Cat on a Hot Tin Roof is the second Tennessee Williams play programmed at the Royal Exchange Theatre in the last six months, after The Glass Menagerie’s success in September last year. It is directed by co-artistic director Roy Alexander Weise, who will also direct the International Bruntwood Prize for Playwriting winning play Untitled F*ck M*ss S**gon Play later this year.

The action happens in a bedroom shared by Maggie (Ntombizodwa Ndlovu) and Brick (Bayo Gbadamosi) in Brick’s family home on their plantation, the biggest this side of the Mississippi Delta. Hushed and dynamic conversations happen amidst Brick’s father, Big Daddy’s, 65th birthday party.
The opening scene between Brick and Maggie is almost dynamic and lengthy enough to support a whole play. In the scene, Brick, disarmed by a freshly broken ankle he got trying to relive his glory days as a high school football player, avoids his family downstairs and his wife, Maggie. Ndlovu’s Maggie supports most of the initial action in long, drawling monologues as her husband sits alone in the adjoining bathroom, which could have been tedious from a less talented actor, but Ndlovu’s stage presence and skill carries it through. Ndlovu shines as the clever, social climbing wife of a drunken privileged man-child and sets the tone of the play as a beautiful, funny (laugh-out-loud at parts) story clearly in the American Deep South.

Another standout performance is in the scene between Big Momma (Jacqui Dubois) and Big Daddy (Patrick Robinson), who beautifully portray the family dynamic that Brick grew up around. Also notable is the dynamic between Brick’s older brother Gooper (Daniel Ward) and his terminally pregnant wife Mae (Danielle Henry), who also play their own children (called no-neck monsters by Maggie). The contemporary music references (Maggie opens the play with an acapella rendition of Bitch Better Have My Money by Rihanna) bring you right back into reality: that the choice to have Black actors as these characters whose wealth is from the ownership of a plantation in the South is an intentional one.
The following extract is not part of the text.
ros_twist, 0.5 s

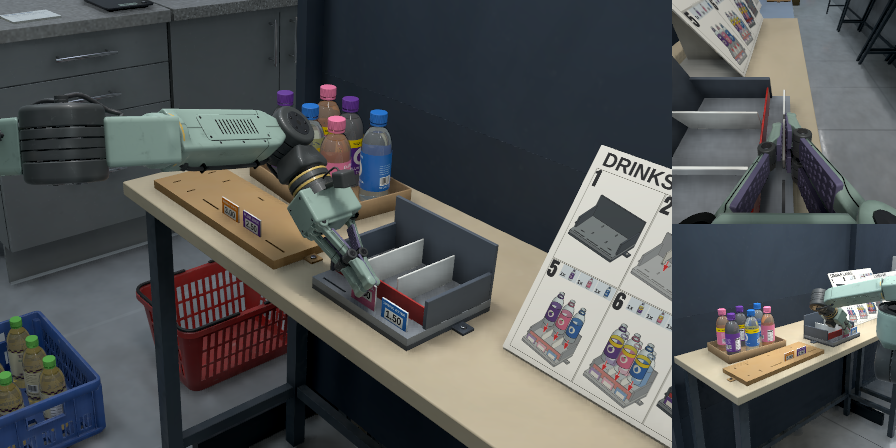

Designer Milla Clarke uses a simple set: a round bed on the Exchange’s round stage, sitting itself on a shallow, padded almost-mattress and separated by long beaded curtains to indicate doorways. I suppose a play as well-known and celebrated as this doesn’t need much dressing up, but it takes a brave creative team and talented performers to build such an intricate and distant world as this with such a bare stage. It makes moments like lighting designer Lizzie Powell’s fireworks so beautiful. Simple colours flash on Robinson’s face in a lone moment of stillness in a way that leaves you breathless.

Roy Alexander Weise has taken a play from 1950s American Deep South and make it blindingly contemporary and authentic. Cat on a Hot Tin Roof took my breath away. The last play that brought me to my feet was the Royal Exchange’s production of The Mountaintop in 2021, also directed by Roy Alexander Weise and starring Ntombizodwa Ndlovu, so there must be something golden in that partnership. I’ve already booked tickets to see it again. I suggest you do the same.